Many of the puppy foods available today are largely marketing gimmicks. Your puppy has the same basic nutritional needs as that of a grown dog, so as long as you’re feeding a high quality dog food, and feeding the right amount according to the puppy guidelines printed on the bag, then your puppy should be getting everything that he or she needs. One important thing to look at is the amount of protein in the food. Your puppy needs a minimum of 22% protein, but not more than 26%. Foods with protein levels higher than 26% are only appropriate for dogs over 18 months of age. Higher protein levels can cause your boxers musculoskeletal system to develop too quickly, which can cause bone and joint problems later in life.
Remember that treats are just as much a part of your dogs diet as the food they eat every day. If you are purchasing dog biscuits, make sure to review the ingredient list using the same guidelines explained above. There are actually a lot of human foods you can use as treats that are very healthy for dogs. Raw fruits and veggies, cheese, boiled chicken and natural peanut butter are all good.
A great treat to keep your dog occupied for a while is a Kong toy (it is a red rubber cone shaped toy that is hollow and can be stuffed with treats) filled with any combination of peanut butter, dog food, plain yogurt and banana. Freeze it, and give it to your boxer whenever you want an hour of peace. They will sit quietly with it till they have licked it clean.
Fruits for Boxer Dogs?
Boxer dogs can eat just about any fruit, with the exception of grapes. Fruit is a natural secondary food for dogs, and Boxers will enjoy a range of fruit including banana, apple, blueberries and mango.
To promote the most efficient digestion of plant matter, it’s important to feed fruit to your Boxer the right way: separately to meat, not combined.
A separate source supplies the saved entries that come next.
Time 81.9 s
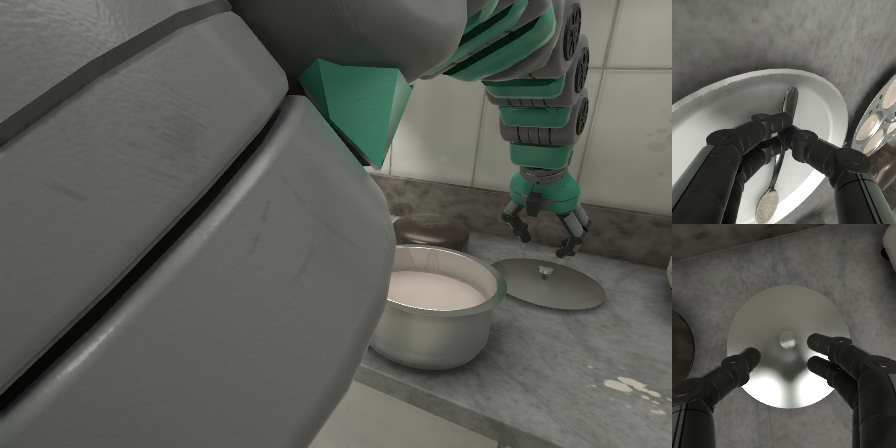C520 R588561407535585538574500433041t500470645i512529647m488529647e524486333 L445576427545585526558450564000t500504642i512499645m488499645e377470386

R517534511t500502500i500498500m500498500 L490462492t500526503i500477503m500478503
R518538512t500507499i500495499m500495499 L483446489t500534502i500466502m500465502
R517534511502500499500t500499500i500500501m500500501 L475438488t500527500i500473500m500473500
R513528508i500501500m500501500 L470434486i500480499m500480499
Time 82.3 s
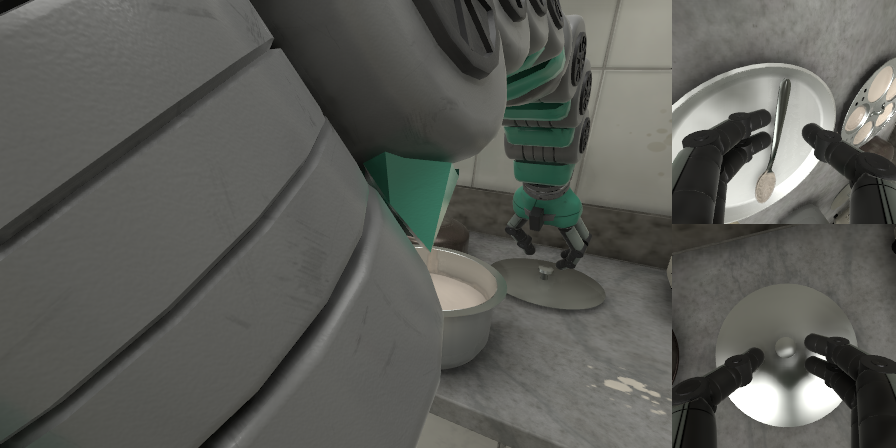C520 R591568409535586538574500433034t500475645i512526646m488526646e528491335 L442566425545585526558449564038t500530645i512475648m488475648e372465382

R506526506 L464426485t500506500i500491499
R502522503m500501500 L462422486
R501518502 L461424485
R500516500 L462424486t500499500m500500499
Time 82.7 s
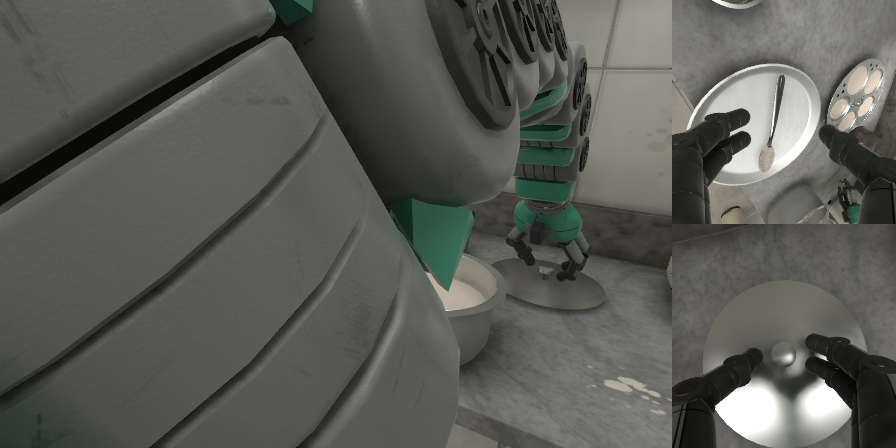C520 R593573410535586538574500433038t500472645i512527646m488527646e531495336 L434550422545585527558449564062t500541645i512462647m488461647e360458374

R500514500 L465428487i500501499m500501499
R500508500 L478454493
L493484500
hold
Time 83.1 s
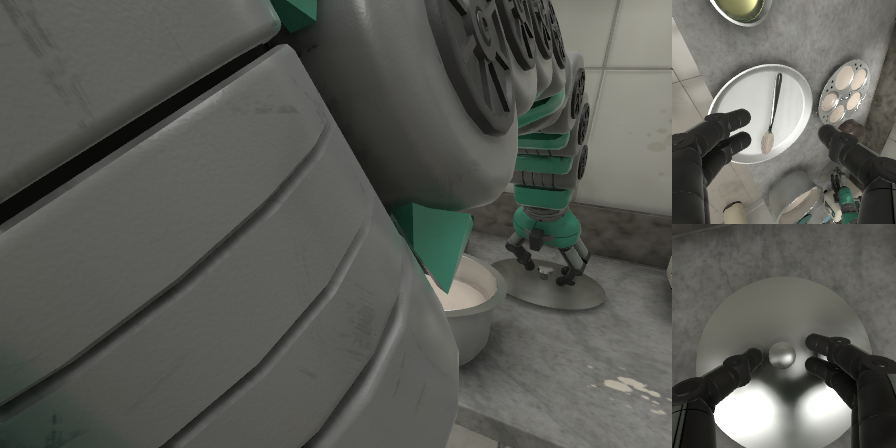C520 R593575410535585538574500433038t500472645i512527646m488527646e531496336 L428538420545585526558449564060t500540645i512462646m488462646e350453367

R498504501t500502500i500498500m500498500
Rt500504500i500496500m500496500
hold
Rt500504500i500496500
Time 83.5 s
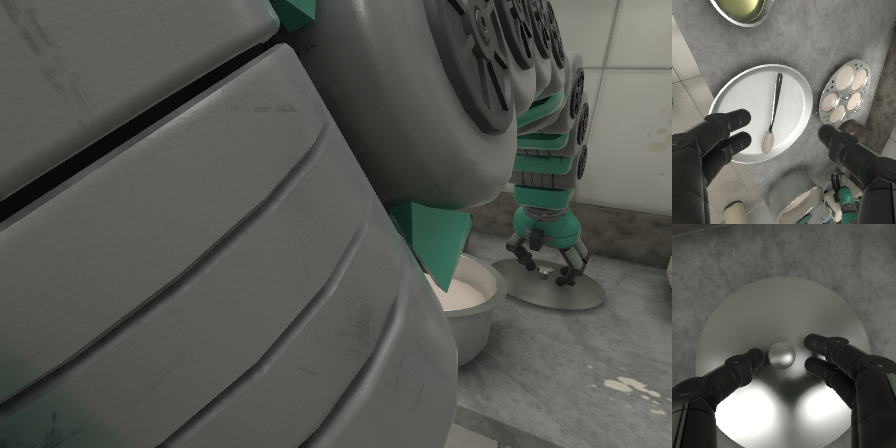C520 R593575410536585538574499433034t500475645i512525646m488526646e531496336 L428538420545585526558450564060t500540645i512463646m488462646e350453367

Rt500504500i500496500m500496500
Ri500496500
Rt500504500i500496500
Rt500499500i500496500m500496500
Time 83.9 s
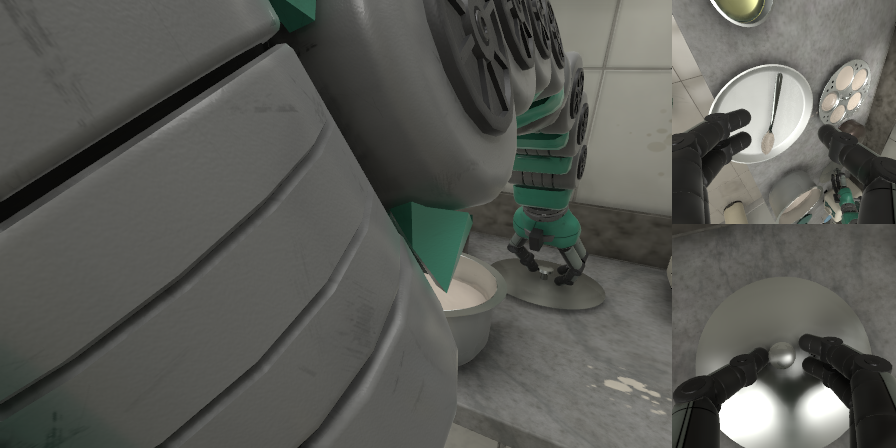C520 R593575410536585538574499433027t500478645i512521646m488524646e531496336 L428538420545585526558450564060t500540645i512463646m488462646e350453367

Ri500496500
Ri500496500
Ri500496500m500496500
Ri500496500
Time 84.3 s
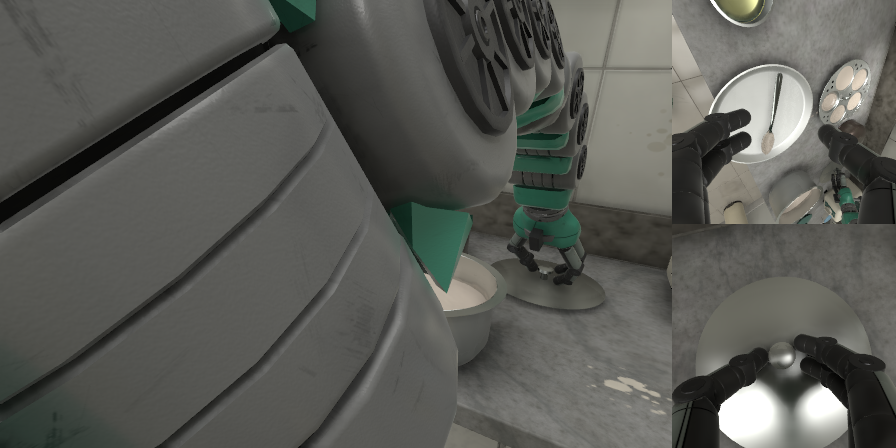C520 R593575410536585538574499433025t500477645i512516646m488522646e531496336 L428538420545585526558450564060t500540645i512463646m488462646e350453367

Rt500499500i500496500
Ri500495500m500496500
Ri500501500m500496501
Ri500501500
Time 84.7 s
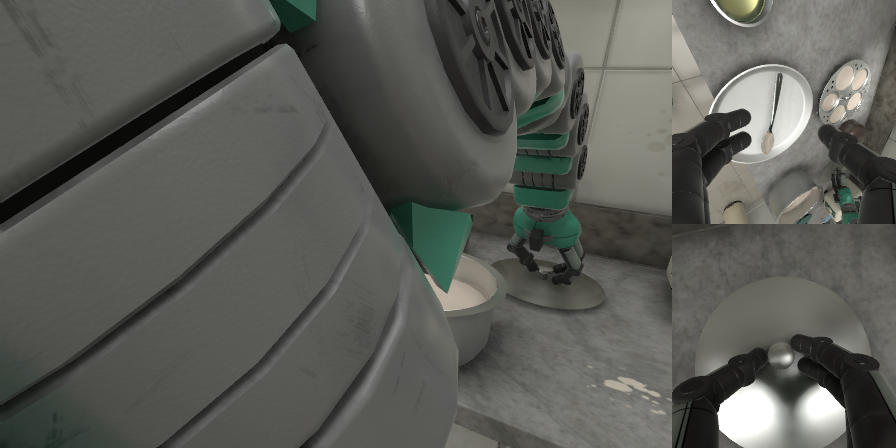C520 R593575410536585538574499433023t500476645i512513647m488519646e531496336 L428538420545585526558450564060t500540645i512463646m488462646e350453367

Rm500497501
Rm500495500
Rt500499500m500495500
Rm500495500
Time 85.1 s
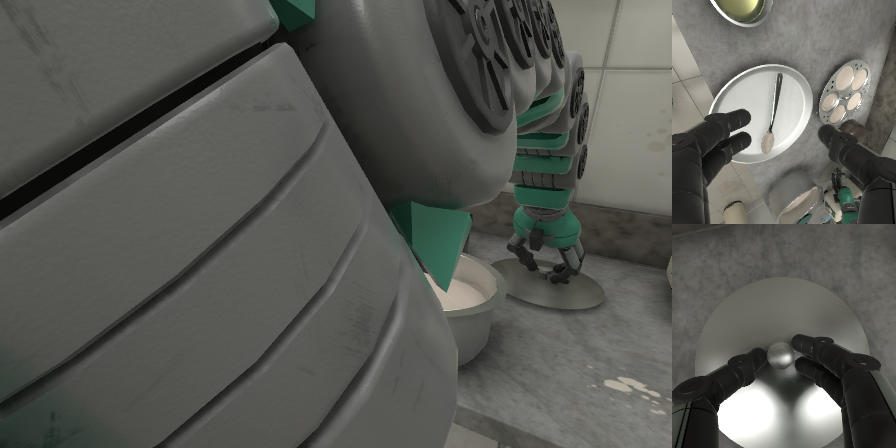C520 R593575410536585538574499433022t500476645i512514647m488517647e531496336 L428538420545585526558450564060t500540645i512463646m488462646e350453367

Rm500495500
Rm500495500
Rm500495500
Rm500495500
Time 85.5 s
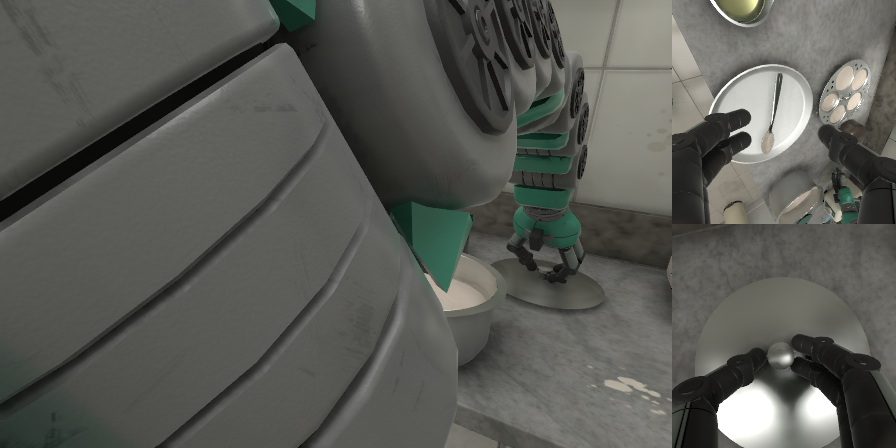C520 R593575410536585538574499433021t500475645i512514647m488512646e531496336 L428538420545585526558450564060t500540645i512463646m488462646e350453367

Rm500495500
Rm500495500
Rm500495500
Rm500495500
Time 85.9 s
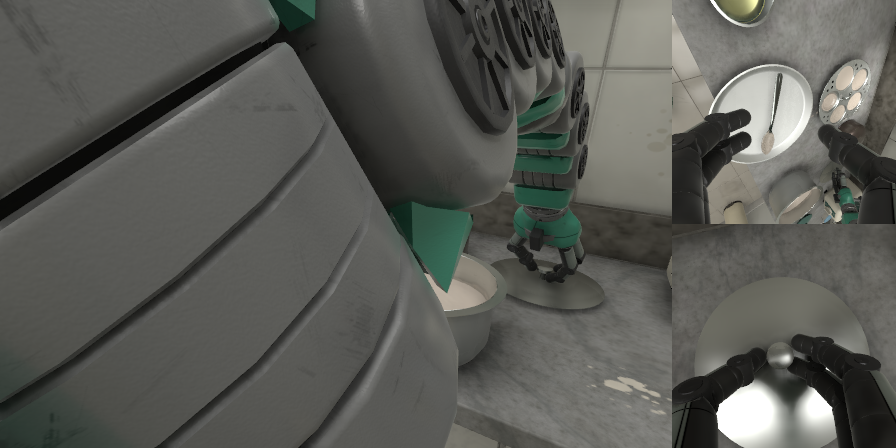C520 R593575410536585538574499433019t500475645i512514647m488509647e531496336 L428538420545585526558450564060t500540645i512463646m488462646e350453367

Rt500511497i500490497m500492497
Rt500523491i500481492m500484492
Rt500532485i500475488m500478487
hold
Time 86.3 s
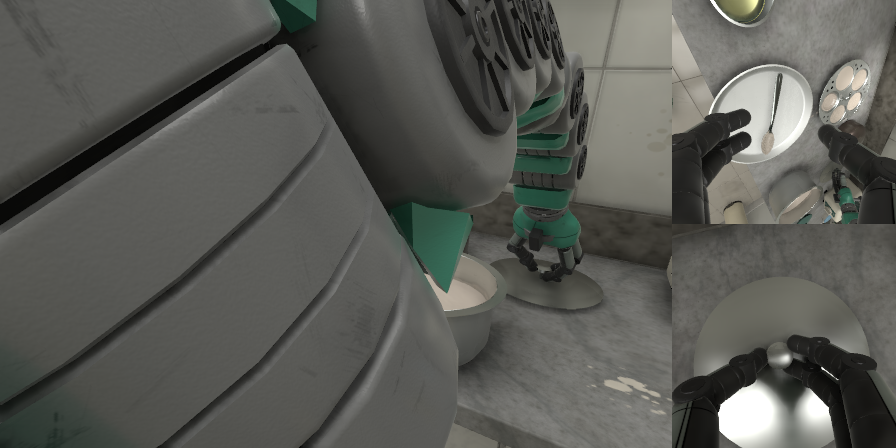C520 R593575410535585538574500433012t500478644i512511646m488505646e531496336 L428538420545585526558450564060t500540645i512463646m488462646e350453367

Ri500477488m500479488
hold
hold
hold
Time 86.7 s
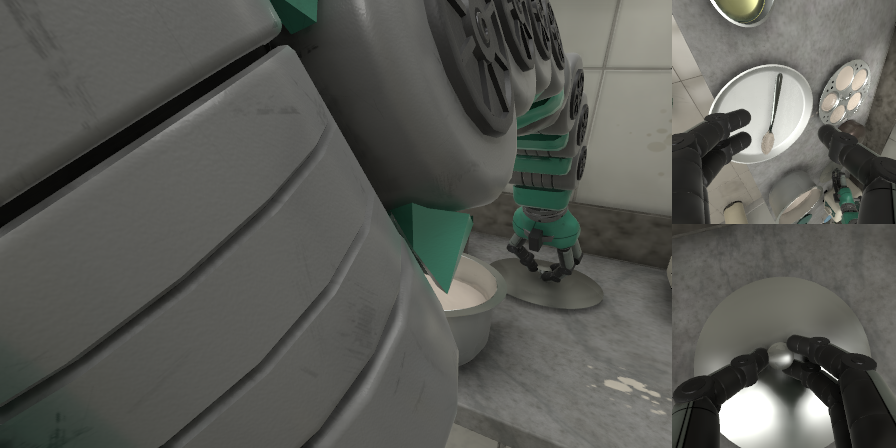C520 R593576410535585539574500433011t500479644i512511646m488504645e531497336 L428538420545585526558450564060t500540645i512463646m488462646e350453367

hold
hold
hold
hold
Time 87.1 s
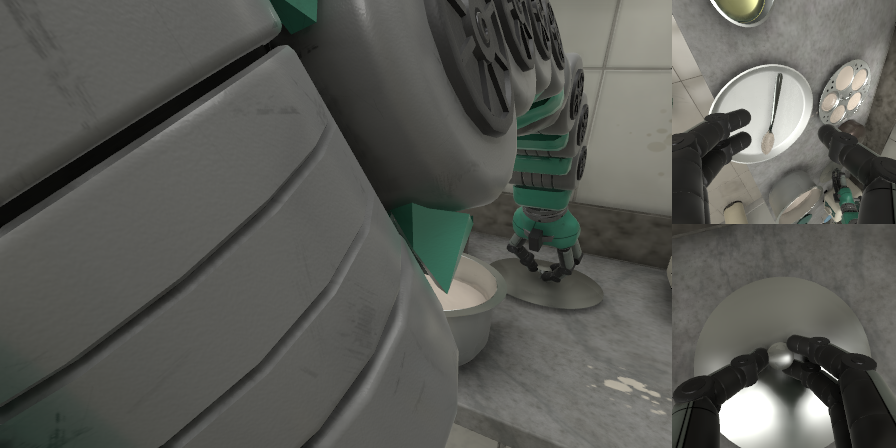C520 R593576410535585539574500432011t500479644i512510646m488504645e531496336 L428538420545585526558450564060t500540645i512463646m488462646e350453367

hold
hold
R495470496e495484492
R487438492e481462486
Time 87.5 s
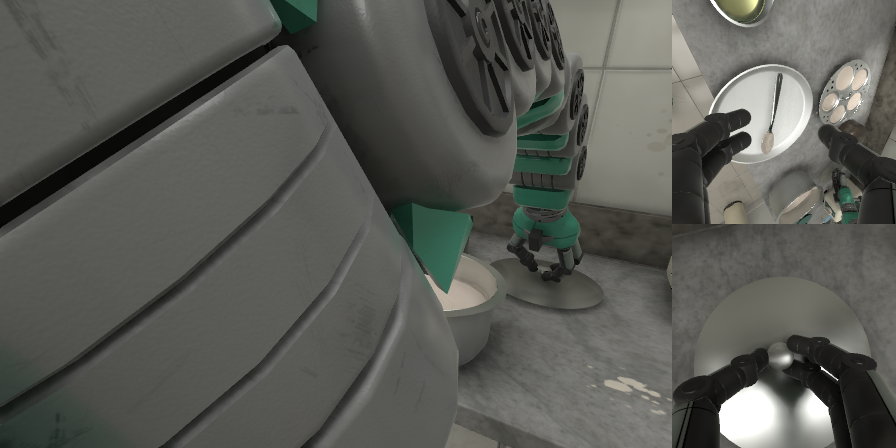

Fruits Boxers can eat include:
Fresh, pitted dates
Avocados (Only the flesh)
Cucumber (Feed as you would melon)
Feed Melons On Their Own
When feeding watermelon, or other melons, be sure to feed it on its own as a “monomeal” i.e. only watermelon — not only separate to meat, but separate to other fruits.
This is because melons pass through the digestive tract lightning fast, much faster than all other fruits.
Eating an apple is infinitely preferable to having your dog ingest actual Benadryl or quercetin as an isolated compound in a synthetic supplement.
Remove The Skin And Seeds Of Most Fruit
Your Boxer probably won’t eat these parts of the fruit anyway, if his instincts are intact. However, it’s best to offer fruit in its safest form to a pet dog. You don’t, for instance, want your Boxer eating the fibrous skin of mangoes or bananas or swallowing a heap of watermelon rind.
Fruit is a healthful addition to your Boxer’s diet, as long as its fed ripe to overripe and given separately to meat. Always provide fresh fruit in preference to something that’s been frozen, even if it means your dog gets a little less variety because of the limitations of what’s in season.